Wu S, Wang J, Zhao W, Pounds S, Cheng C. ChIP-PaM: an algorithm to identify protein-DNA interaction using ChIP-Seq data. [Theor Biol Med Model. 2010 Jun 3;7(1):18]: Presents ChIP-PaM, an algorithm for identifying transcription factor target regions in ChIP-seq datasets. The algorithm relies on three lines of evidence: tag count modeling at the peak position: pattern matching of a specific tag count distribution; and motif searching along the genome.

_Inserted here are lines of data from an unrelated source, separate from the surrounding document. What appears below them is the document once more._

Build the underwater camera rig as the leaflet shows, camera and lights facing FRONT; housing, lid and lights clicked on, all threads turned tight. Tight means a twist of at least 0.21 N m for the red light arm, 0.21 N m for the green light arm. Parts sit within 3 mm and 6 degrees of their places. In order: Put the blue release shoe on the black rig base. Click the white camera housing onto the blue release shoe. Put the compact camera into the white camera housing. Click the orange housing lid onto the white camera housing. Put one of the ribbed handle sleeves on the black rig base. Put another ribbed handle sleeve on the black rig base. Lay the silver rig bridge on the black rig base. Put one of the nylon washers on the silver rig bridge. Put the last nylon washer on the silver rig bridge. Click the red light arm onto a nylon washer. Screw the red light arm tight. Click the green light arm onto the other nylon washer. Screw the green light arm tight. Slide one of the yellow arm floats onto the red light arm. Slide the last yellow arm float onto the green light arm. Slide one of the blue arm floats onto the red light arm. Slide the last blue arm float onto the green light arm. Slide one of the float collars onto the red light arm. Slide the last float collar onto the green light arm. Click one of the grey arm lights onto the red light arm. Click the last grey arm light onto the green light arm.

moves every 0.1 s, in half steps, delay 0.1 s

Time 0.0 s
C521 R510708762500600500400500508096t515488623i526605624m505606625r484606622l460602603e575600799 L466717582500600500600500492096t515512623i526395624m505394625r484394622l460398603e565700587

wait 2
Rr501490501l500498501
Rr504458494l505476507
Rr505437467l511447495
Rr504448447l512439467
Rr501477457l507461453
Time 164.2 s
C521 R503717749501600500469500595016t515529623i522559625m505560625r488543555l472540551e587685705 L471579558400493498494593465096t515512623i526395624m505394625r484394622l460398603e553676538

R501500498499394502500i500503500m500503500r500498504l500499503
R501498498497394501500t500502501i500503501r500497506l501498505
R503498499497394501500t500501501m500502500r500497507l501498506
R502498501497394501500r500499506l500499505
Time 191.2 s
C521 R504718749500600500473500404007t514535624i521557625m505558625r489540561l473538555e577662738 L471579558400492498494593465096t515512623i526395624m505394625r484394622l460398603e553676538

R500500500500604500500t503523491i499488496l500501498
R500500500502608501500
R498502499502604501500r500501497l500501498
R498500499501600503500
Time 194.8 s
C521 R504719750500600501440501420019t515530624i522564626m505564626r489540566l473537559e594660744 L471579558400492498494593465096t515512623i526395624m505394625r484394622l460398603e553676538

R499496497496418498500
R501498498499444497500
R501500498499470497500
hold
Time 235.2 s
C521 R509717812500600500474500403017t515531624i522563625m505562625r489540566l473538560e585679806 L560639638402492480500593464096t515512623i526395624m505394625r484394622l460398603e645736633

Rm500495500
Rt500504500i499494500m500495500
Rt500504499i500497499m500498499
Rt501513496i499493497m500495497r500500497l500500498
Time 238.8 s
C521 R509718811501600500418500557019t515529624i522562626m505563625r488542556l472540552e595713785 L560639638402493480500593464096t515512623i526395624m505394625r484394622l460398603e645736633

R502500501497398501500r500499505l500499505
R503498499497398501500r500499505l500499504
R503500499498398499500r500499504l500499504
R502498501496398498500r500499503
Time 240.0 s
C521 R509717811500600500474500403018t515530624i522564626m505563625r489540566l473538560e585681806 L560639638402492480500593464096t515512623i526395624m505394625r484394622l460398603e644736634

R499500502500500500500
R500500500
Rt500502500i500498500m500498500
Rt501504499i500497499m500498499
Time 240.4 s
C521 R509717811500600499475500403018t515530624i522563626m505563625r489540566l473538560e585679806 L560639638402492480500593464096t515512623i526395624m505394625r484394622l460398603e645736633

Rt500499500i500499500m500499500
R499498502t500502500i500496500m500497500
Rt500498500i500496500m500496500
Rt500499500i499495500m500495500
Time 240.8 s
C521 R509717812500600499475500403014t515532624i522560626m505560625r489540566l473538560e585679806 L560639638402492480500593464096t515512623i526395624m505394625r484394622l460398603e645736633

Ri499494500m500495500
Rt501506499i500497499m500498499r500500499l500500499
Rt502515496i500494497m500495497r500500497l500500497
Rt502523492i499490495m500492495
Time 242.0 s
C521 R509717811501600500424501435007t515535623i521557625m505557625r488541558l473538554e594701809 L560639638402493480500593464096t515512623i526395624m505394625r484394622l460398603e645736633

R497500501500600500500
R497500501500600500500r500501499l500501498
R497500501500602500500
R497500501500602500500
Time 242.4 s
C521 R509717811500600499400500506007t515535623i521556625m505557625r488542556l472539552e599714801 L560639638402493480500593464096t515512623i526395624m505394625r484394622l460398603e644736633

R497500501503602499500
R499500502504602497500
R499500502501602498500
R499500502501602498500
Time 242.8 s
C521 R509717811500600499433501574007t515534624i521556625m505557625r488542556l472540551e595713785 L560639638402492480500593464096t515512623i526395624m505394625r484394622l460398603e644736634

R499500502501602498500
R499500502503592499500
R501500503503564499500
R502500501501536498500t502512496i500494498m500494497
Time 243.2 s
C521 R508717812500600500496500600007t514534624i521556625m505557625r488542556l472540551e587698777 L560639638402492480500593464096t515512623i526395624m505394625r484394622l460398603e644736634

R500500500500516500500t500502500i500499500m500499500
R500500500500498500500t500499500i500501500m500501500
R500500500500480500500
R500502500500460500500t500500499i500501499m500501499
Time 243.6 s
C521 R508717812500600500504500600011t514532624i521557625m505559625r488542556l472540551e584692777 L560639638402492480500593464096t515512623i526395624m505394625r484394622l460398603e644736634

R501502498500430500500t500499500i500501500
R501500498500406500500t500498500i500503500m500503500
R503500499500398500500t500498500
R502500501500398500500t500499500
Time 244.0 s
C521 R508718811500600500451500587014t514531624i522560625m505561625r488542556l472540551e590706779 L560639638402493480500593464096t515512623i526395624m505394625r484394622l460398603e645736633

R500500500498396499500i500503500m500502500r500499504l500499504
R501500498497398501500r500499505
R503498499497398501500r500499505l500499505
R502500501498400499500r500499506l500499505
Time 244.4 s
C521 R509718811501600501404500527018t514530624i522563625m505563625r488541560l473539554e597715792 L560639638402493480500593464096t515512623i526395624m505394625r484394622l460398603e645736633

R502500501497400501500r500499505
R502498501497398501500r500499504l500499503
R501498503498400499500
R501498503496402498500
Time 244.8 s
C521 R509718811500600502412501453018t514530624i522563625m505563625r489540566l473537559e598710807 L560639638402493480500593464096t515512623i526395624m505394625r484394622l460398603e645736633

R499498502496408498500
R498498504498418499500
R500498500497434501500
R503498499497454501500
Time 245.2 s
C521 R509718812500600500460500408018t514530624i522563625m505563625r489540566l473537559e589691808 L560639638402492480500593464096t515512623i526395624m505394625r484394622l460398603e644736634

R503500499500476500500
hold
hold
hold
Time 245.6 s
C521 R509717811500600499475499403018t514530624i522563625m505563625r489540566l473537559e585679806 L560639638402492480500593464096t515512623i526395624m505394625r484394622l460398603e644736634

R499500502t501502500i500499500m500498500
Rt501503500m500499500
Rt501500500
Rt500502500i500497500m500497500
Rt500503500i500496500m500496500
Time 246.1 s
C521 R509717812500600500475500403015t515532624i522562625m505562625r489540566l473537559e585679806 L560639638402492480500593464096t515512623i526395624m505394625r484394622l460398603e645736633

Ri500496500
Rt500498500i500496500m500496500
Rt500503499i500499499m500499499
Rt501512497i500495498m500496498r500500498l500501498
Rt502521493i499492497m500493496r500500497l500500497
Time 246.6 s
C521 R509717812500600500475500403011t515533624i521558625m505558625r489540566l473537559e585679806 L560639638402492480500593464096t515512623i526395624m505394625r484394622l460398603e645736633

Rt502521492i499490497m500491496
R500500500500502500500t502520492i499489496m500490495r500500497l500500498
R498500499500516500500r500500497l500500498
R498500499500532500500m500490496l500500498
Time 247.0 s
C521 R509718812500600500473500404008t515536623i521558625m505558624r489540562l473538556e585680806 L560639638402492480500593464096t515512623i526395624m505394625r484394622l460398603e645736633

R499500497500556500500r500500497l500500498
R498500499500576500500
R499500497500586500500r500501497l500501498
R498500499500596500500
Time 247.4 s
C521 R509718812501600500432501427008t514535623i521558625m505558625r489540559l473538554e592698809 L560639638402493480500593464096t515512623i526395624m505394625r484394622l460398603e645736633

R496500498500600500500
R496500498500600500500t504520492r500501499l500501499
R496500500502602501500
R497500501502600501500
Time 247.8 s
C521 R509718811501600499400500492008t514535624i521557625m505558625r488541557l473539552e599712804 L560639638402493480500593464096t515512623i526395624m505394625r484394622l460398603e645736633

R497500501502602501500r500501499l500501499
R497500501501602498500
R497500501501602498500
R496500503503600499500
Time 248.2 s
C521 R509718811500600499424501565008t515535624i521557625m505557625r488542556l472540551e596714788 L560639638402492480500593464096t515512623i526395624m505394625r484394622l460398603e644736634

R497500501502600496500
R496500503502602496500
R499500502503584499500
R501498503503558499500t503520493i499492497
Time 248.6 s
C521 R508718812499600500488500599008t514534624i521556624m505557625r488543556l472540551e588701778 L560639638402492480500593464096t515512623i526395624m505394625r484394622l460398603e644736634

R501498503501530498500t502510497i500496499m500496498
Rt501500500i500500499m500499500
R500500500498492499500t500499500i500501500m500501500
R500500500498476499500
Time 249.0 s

Zhang P, Dreher K, Karthikeyan A, Chi A, Pujar A, Caspi R, Karp P, Kirkup V, Latendresse M, Lee C, Mueller LA, Muller R, Rhee SY. Creation of a genome-wide metabolic pathway database for Populus trichocarpa using a new approach for reconstruction and curation of metabolic pathways for plants. [Plant Physiol. 2010 Jun 3]: Describes a general approach for reconstructing metabolic pathway complements of plant genomes. As part of the project, the authors developed two reference databases: a comprehensive, all-plant reference pathway database, PlantCyc; and a reference enzyme sequence database, RESD, for annotating metabolic functions of protein sequences. The authors used these databases, along with the MetaCyc database and the pathway prediction software Pathway Tools, to reconstruct a metabolic pathway database, PoplarCyc, from the recently sequenced genome of Populus trichocarpa. Available here.